Preparation of Fusion Proteins-- The loops linking domains II and III were amplified and cloned using the polymerase chain reaction (PCR): nucleotides 1990-2381 of the cDNA fragment encoding the rabbit skeletal muscle DHPR II-III loop with the skeletal muscle cDNA library as template; nucleotides 2374-2772 of the cardiac DHPR II-III loop with the cardiac muscle cDNA library as template; nucleotides 2389-3059 of the rat skeletal muscle Na+ channel with rSkM1, the rat skeletal muscle Na+ channel cDNA (17) as template. Oligonucleotide primers flanking the cDNA sequence for the respective loops were designed with exterior BamHI and EcoRI restriction endonuclease sites for in-frame cloning into the ptrcHisC vector (Invitrogen) or the pGEX 3X vector (Pharmacia). All cloned fragments were then verified by DNA sequence analysis. The oligonucleotide attgaattccaccaccaccaccaccaccaccaccaccacaagcttgaattcata and its complementary oligonucleotide were used to add 10 His residues to the C-terminal end of glutathione S-transferase (GST) by self-annealing of the two oligonucleotides, endonuclease restriction digestion at the EcoRI sites flanking the His10 sequence, and ligation into the EcoRI site of pGEX3X.

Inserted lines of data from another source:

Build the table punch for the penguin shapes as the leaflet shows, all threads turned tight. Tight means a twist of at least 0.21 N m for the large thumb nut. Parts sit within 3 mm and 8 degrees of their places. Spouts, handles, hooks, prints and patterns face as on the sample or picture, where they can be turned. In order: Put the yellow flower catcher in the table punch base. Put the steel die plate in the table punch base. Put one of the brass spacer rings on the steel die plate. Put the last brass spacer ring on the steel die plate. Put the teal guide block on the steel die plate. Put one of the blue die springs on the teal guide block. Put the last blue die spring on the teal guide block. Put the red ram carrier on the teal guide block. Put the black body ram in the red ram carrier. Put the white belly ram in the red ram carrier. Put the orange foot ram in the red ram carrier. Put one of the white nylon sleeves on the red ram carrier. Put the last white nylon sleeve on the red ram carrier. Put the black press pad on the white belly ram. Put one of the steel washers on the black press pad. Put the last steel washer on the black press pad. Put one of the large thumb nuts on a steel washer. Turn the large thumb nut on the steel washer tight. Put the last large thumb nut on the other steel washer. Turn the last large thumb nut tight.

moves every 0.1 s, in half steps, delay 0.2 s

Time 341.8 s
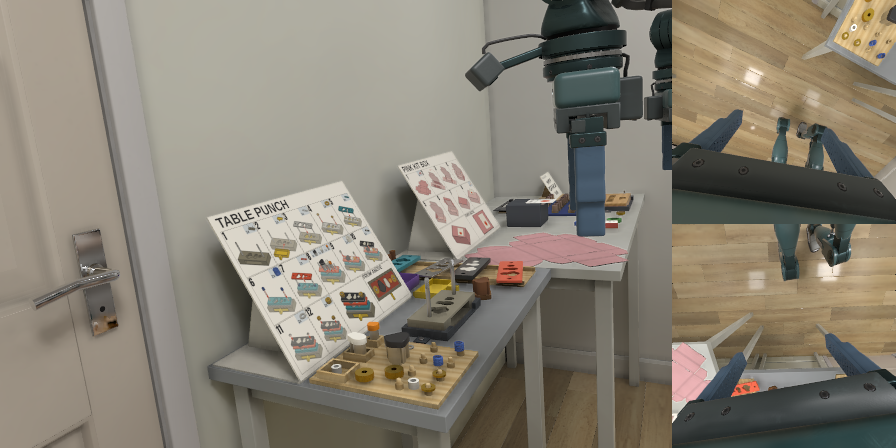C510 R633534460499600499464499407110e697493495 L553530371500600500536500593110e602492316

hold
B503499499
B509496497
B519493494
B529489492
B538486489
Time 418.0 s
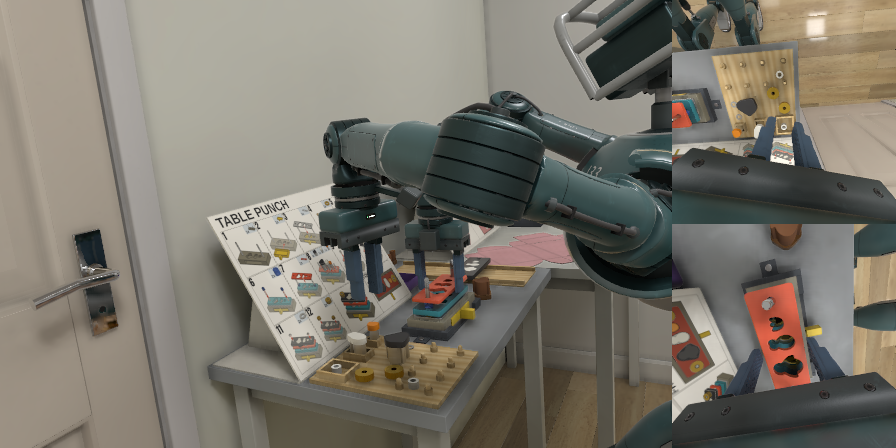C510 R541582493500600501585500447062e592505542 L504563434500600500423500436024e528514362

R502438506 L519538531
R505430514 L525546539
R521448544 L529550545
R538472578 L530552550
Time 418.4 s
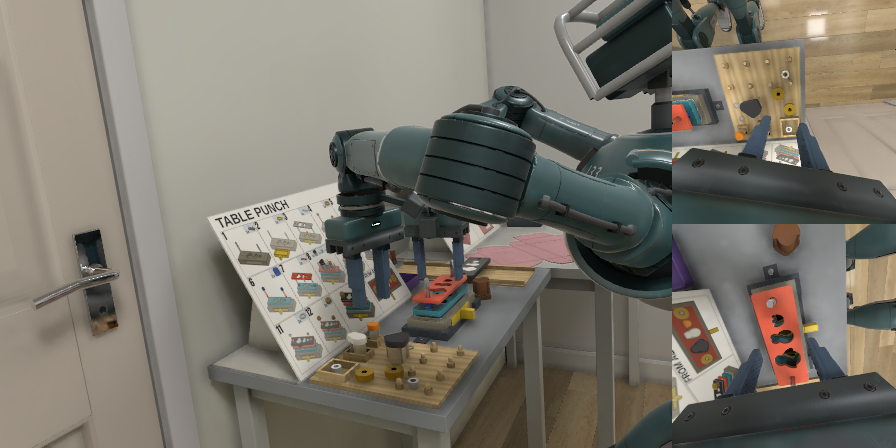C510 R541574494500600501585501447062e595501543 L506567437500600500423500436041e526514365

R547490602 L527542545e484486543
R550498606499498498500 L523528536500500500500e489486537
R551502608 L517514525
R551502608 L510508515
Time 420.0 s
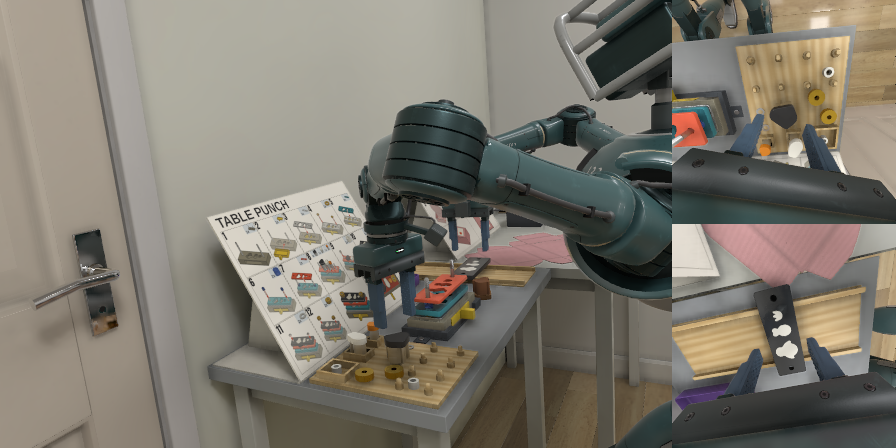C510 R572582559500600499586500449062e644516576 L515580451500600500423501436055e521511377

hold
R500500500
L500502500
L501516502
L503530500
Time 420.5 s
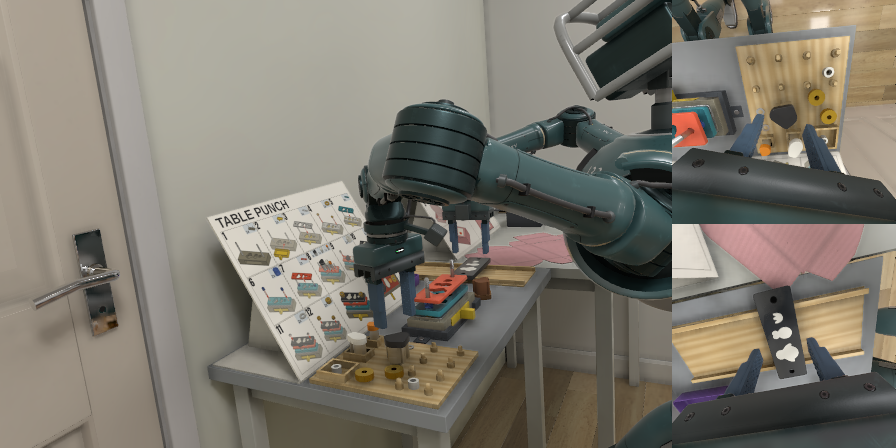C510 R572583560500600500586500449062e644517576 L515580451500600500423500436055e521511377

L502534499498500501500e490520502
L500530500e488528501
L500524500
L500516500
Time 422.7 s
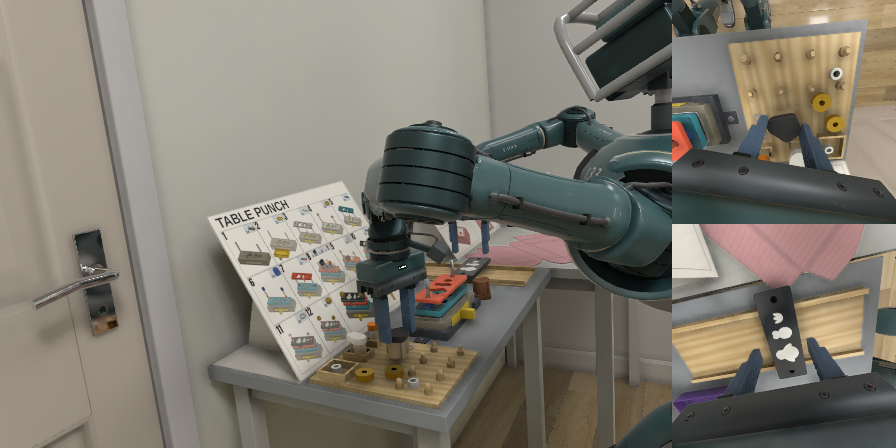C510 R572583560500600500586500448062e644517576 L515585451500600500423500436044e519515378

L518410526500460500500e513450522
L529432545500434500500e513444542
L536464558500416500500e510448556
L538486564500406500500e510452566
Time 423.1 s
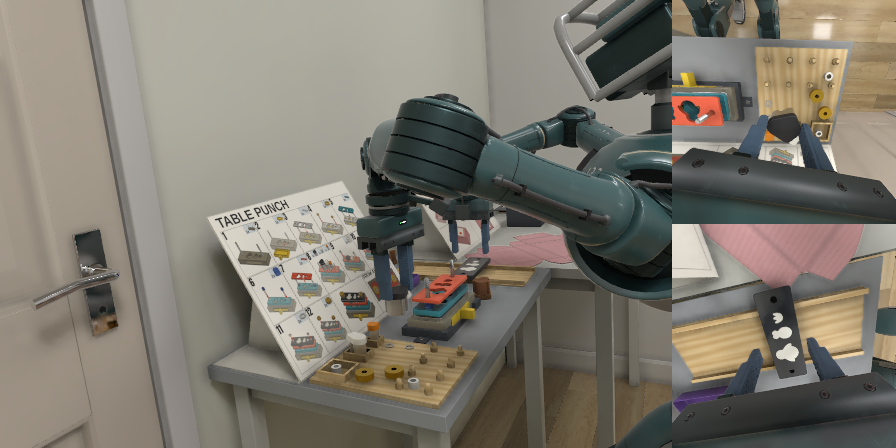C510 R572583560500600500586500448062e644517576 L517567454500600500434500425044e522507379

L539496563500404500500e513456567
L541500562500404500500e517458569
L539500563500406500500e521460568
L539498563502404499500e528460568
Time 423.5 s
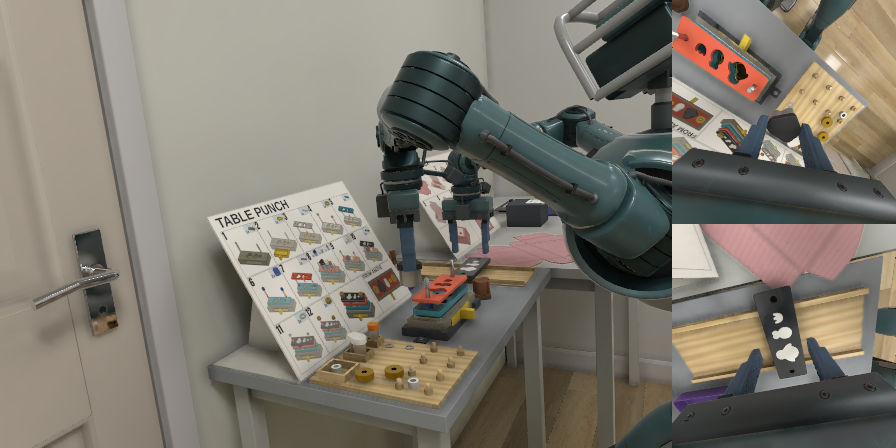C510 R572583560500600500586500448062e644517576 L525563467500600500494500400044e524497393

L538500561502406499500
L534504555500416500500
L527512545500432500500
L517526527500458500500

E. coli strain DH5alpha (Life Technologies, Inc.) was used for expression. Proteins were purified following standard procedures (19) in the presence of 20 mM imidazole, pH 7.0, and protease inhibitors. His-peptide (Invitrogen) fusion proteins were purified with NiNTA resin, and GST fusion proteins were purified with glutathione-Sepharose 4B. After washing, the His-peptide fusion proteins were eluted with 0.5 M imidazole, pH 7.0, in phosphate-buffered saline (PBS). GST fusion proteins were eluted with 10 mM reduced glutathione and dialyzed against PBS overnight. Eluted proteins were analyzed by SDS-PAGE and Coomassie Blue staining, and yield was determined by the Bradford assay (Bio-Rad).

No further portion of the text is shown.